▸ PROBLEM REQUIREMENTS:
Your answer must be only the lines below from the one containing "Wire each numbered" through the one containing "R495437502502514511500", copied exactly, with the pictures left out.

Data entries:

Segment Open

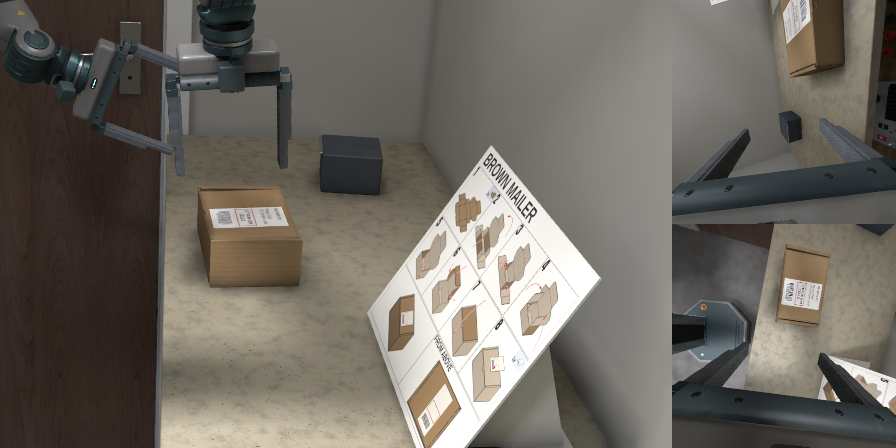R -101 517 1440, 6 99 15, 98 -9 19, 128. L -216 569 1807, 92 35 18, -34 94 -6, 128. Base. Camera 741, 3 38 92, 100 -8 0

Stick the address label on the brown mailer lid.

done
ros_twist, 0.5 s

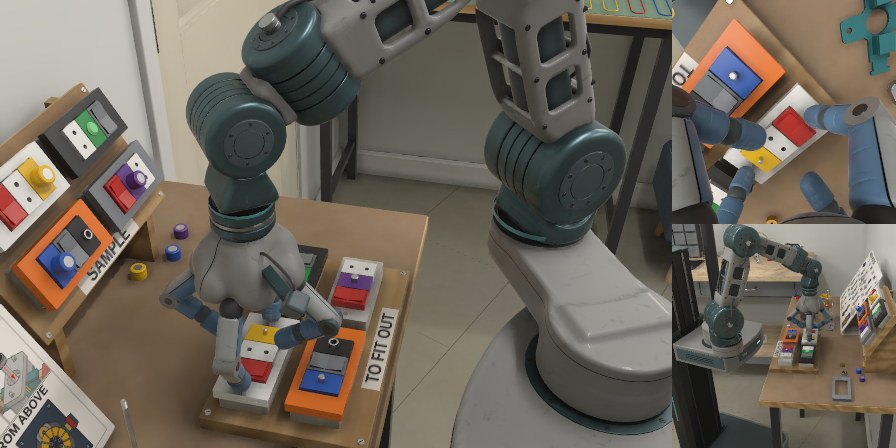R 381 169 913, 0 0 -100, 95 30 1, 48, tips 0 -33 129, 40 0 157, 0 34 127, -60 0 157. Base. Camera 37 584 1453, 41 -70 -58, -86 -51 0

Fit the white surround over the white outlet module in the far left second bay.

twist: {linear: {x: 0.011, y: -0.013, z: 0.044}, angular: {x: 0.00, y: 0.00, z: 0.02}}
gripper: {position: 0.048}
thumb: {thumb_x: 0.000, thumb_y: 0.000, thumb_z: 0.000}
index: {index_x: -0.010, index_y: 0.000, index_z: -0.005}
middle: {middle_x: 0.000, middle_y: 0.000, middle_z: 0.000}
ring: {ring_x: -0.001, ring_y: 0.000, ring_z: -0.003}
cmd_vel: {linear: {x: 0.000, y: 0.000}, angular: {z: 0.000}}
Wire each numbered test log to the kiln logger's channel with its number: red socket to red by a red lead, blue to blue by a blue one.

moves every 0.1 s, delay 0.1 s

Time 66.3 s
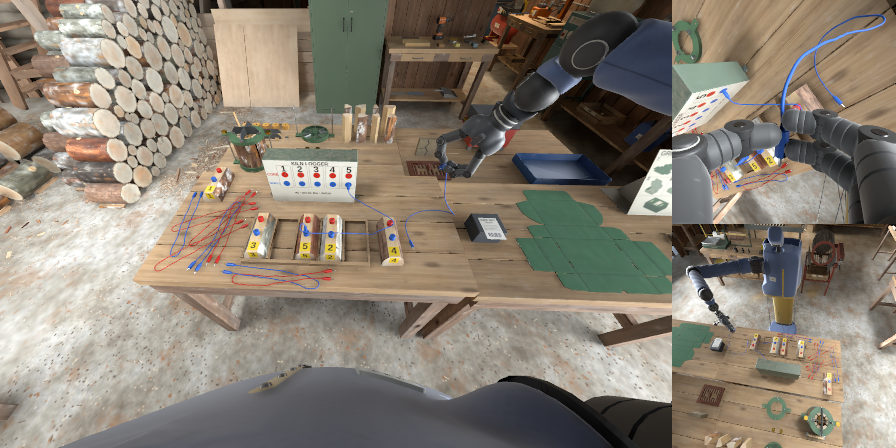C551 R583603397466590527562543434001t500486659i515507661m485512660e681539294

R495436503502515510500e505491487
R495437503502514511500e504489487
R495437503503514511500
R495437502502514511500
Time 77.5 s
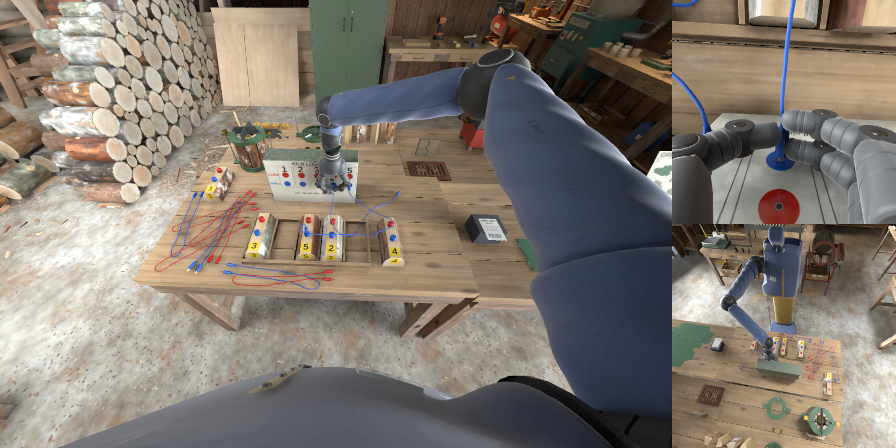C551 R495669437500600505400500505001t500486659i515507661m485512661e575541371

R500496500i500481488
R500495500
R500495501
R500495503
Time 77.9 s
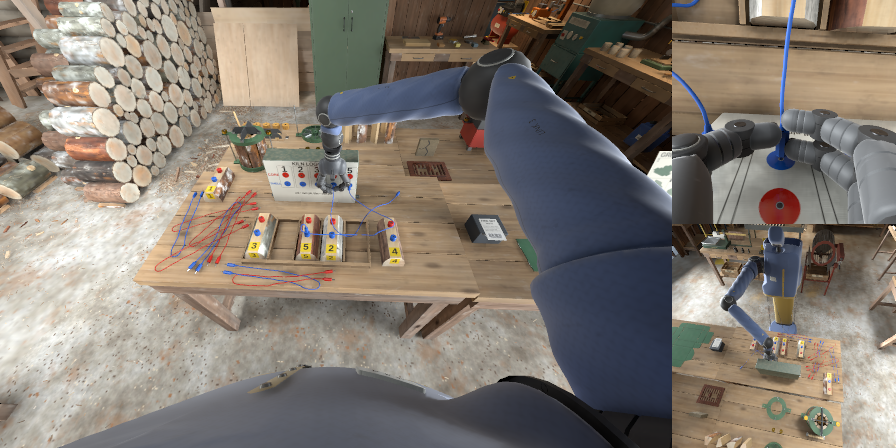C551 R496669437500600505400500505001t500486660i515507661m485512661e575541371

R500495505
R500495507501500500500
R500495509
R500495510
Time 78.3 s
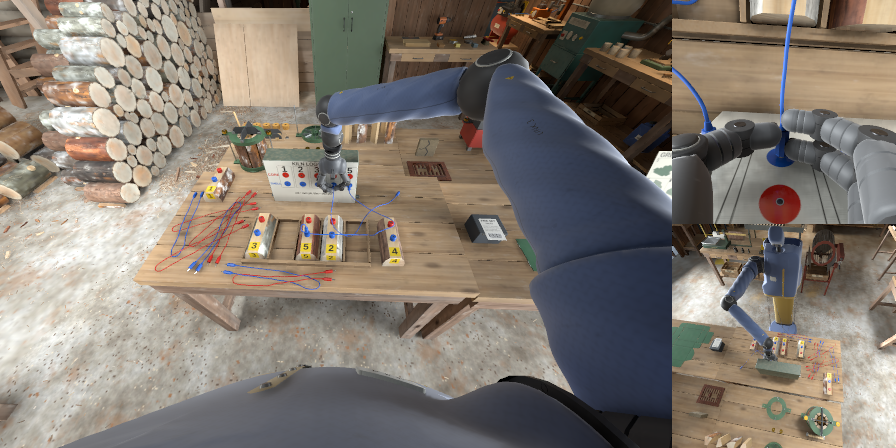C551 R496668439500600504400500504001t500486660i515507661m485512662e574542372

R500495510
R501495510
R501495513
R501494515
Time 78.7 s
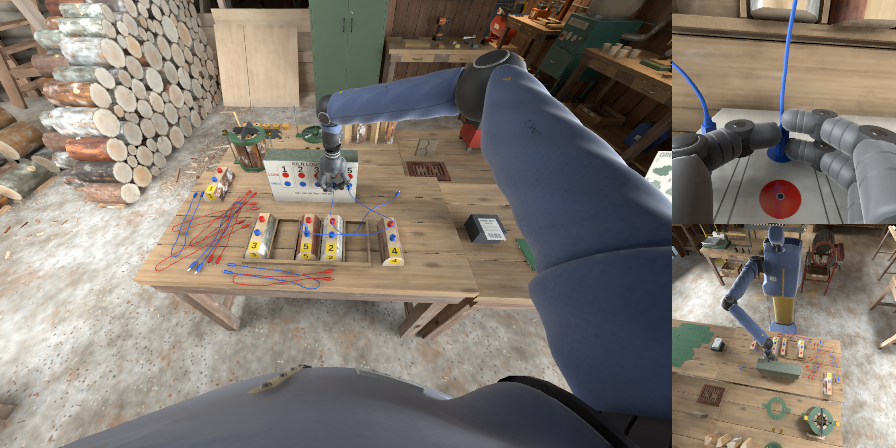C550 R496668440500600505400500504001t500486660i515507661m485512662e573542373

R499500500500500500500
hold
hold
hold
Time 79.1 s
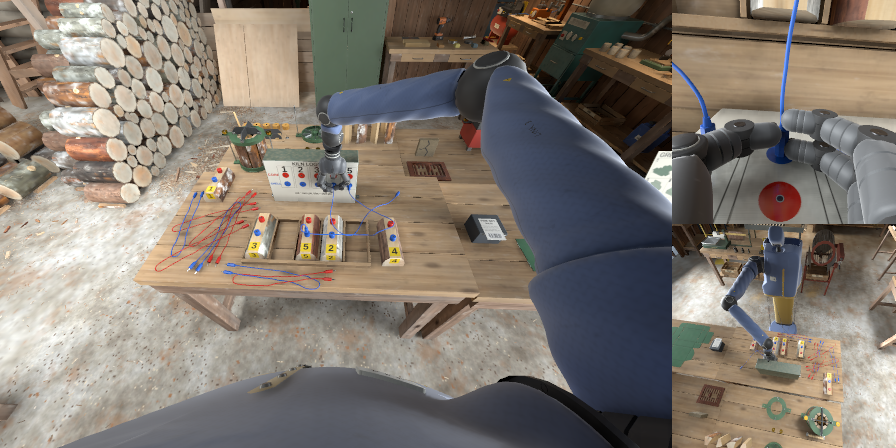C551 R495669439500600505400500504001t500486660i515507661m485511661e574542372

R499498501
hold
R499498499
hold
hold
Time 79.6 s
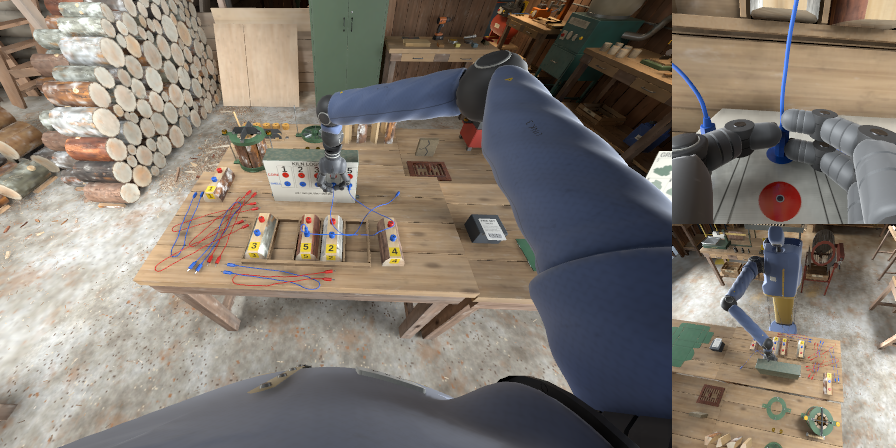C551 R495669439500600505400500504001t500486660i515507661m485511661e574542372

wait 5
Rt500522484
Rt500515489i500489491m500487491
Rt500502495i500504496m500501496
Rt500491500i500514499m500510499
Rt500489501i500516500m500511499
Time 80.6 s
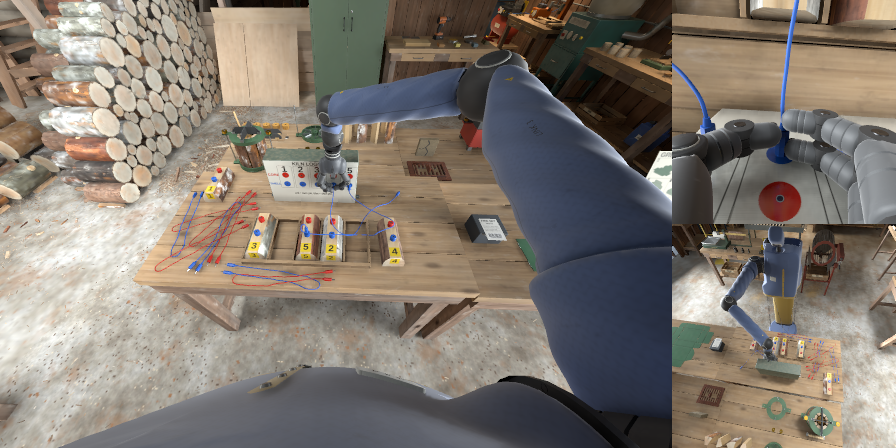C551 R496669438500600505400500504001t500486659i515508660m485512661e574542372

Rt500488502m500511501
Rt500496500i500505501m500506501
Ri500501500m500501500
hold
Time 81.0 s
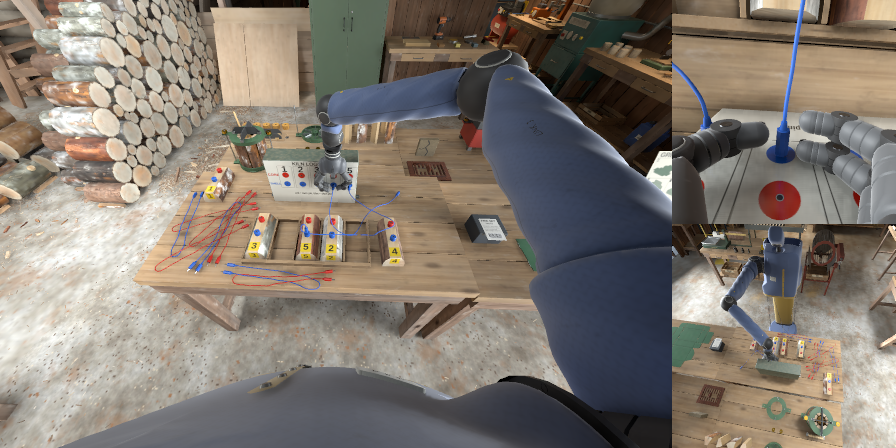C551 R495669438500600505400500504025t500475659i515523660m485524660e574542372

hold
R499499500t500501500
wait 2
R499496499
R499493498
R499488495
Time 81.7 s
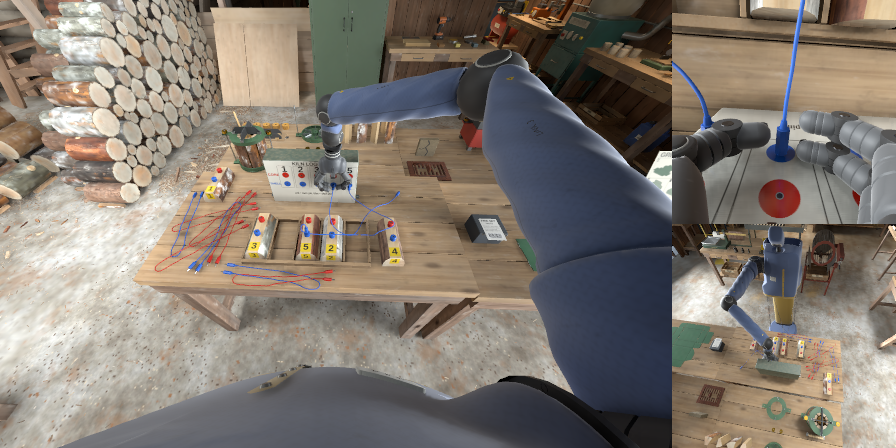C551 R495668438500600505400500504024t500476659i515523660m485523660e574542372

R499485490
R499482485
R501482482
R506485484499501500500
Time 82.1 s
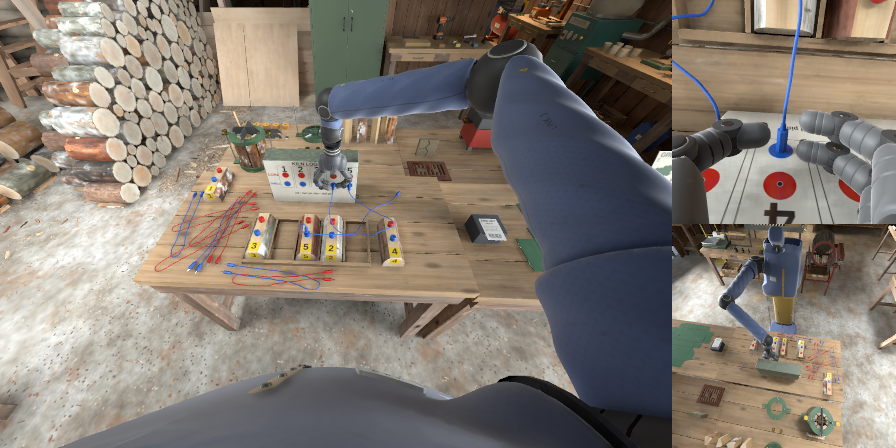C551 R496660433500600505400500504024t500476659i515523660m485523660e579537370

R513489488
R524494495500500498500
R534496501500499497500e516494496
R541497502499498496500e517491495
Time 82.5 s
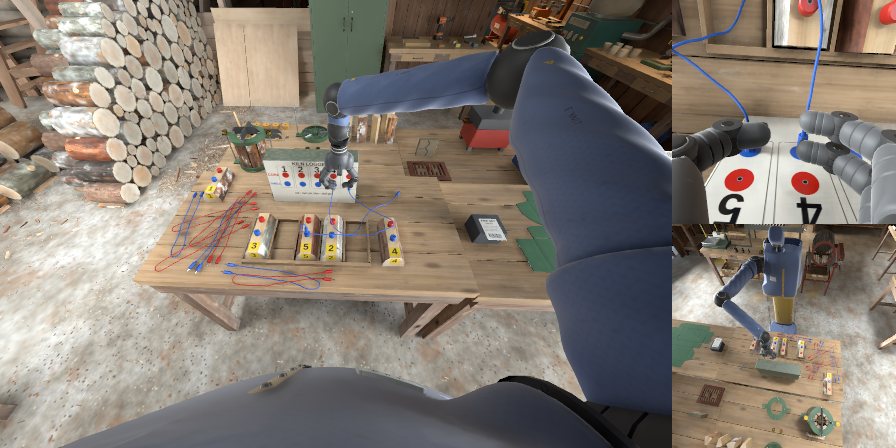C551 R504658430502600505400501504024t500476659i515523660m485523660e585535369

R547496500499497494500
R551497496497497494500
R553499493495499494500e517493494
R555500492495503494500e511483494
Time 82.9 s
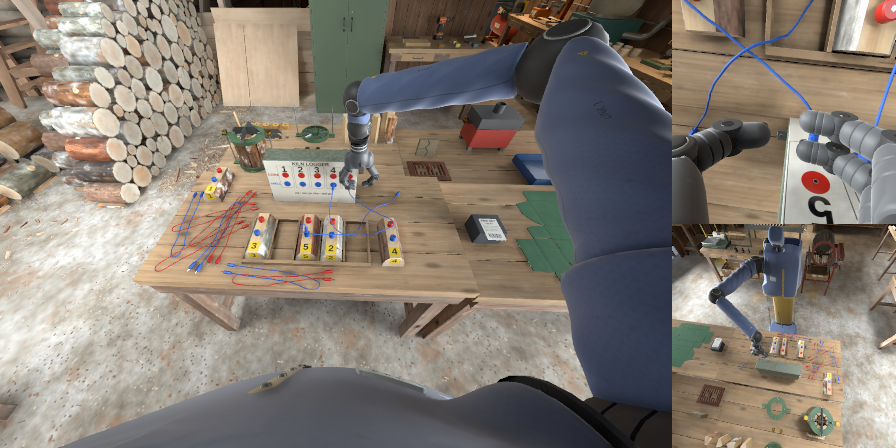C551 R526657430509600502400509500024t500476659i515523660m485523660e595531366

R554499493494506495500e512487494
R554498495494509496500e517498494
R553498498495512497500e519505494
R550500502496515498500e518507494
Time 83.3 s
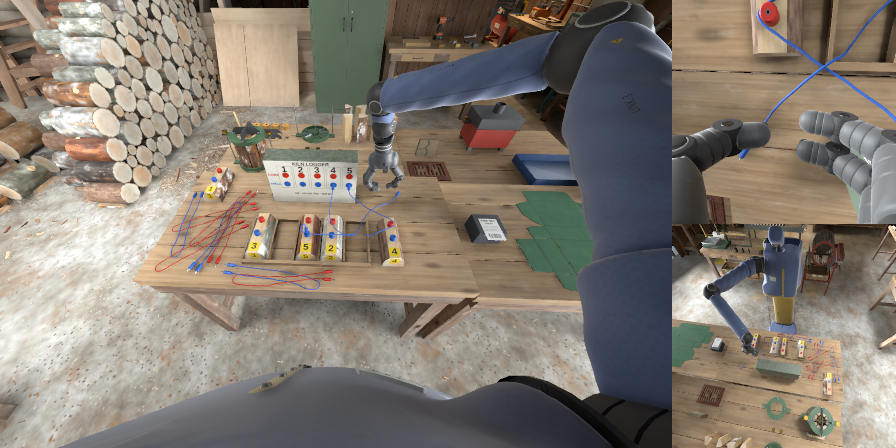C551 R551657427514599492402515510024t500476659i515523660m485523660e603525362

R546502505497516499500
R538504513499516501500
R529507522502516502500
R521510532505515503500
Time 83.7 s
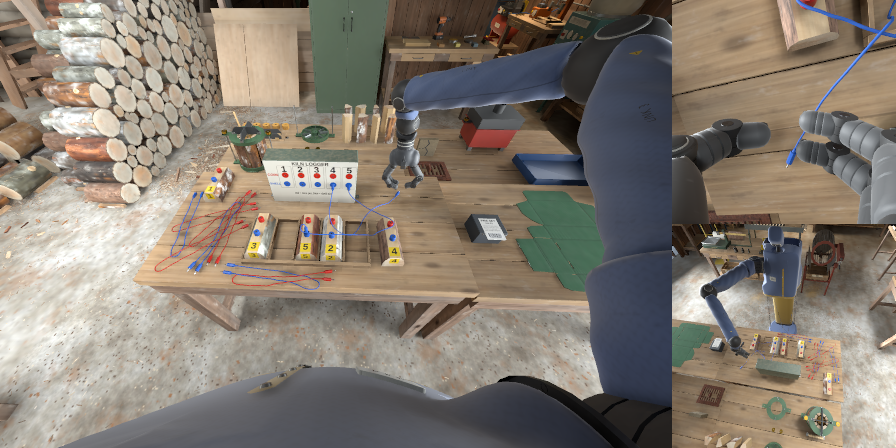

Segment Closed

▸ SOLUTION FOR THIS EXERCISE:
Wire each numbered test log to the kiln logger's channel with its number: red socket to red by a red lead, blue to blue by a blue one.

moves every 0.1 s, delay 0.1 s

Time 66.3 s
C551 R583603397466590527562543434001t500486659i515507661m485512660e681539294

R495436503502515510500e505491487
R495437503502514511500e504489487
R495437503503514511500
R495437502502514511500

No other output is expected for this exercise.